A l’aube de la révolution numérique, notre modèle de protection sociale saura-t-il protéger efficacement au XXIème siècle ? Une question au cœur des discussions du Rendez-vous organisé par l’institution de prévoyance Klesia le 24 mars sur l’économie collaborative et la protection sociale.
Réalisé par Viavoice pour Klesia, un observatoire montre que plus des trois-quarts des Français estiment l’intérêt général insuffisamment pris en compte dans notre société. Avec 70 %, la volonté de s’impliquer sur ce plan est davantage marquée chez les 18-24 ans que dans l’ensemble de la population (58 %) alors que cette génération est souvent présentée comme moins impliquée vis-à-vis de la sphère collective. Les plus jeunes sont aussi plus nombreux (46 % vs. 32 %) à considérer que les partenaires sociaux se préoccupent de l’intérêt général.
Laurent Joffrin, directeur du quotidien Libération, voit dans ces résultats une confusion entre « individualisme et égoïsme », à cause de tensions entre les droits de chacun et le projet collectif, et une certaine défiance envers ceux chargés de les représenter. Le directeur général de Klesia, Christian Schmidt de La Brélie, perçoit l’intérêt général comme un « trait d’union entre l’individu et le collectif dont la mission de la protection sociale en est la plus parfaite traduction ». Pour Pascal Pavageau, secrétaire confédéral de Force ouvrière, « le gouvernement utilise les nouvelles formes de l’économie collaborative comme un prétexte afin d’aller vers une individualisation des droits ». A l’inverse, « il faut repenser les 650 Md€ dépensés chaque année en France dans la protection sociale en vue de l’adapter au mieux aux travailleurs indépendants », estime Thibault Lanxade, vice-président en charge des TPE-PME au Medef.

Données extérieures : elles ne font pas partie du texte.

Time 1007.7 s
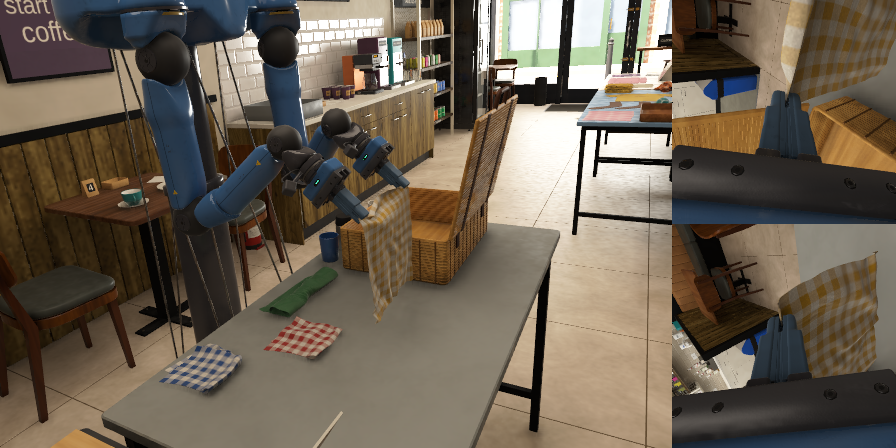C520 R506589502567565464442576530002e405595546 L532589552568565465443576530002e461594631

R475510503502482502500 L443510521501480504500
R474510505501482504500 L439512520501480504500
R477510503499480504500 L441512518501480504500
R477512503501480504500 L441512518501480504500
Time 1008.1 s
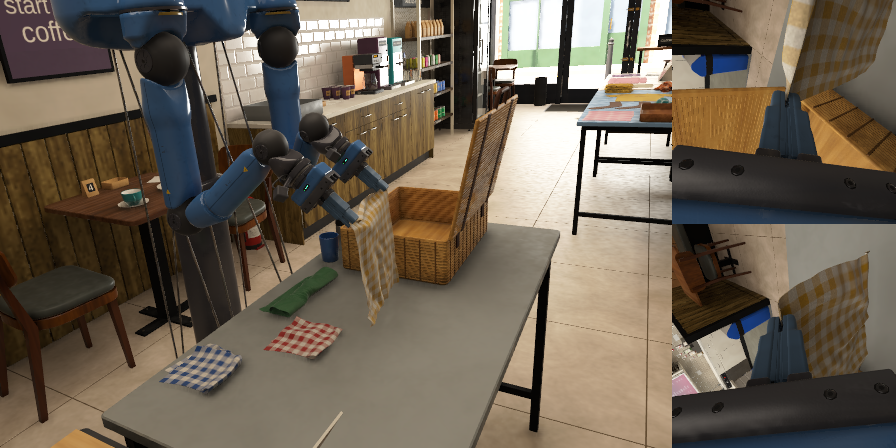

Un rapport sur l’économie collaborative, dont les activités contribuent à l’expansion des indépendants et auto-entrepreneurs, a été remis au Premier ministre par Pascal Terrasse en février. Entre autres, le député de l’Ardèche y propose de faire converger la protection sociale des indépendants et des salariés. Pour accompagner l’évolution de notre société du consumérisme vers l’économie du partage, « à l’instar du compte personnel d’activité qui permet de délier droits et statuts, il faut favoriser la portabilité et standardiser les ruptures et les référencements », préconise-t-il. En France, les 1,6 M d’auto-entrepreneurs acquittent 3,5 Md€ de cotisations sociales pour un chiffre d’affaires total de 11 Md€. « L’économie collaborative fait apparaître de nouveaux risques et des opportunités pour les assureurs, a observé Frédéric Lavenir, directeur général de CNP Assurances. De nouvelles formes de mutualités sont susceptibles d’émerger et de venir tamponner le modèle économique actuel de l’assurance ». Afin d’anticiper ce mouvement, la protection sociale doit aller vers une personnalisation et une gestion unifiée des droits. Soit un changement de paradigme pour les acteurs de la protection sociale et les assureurs.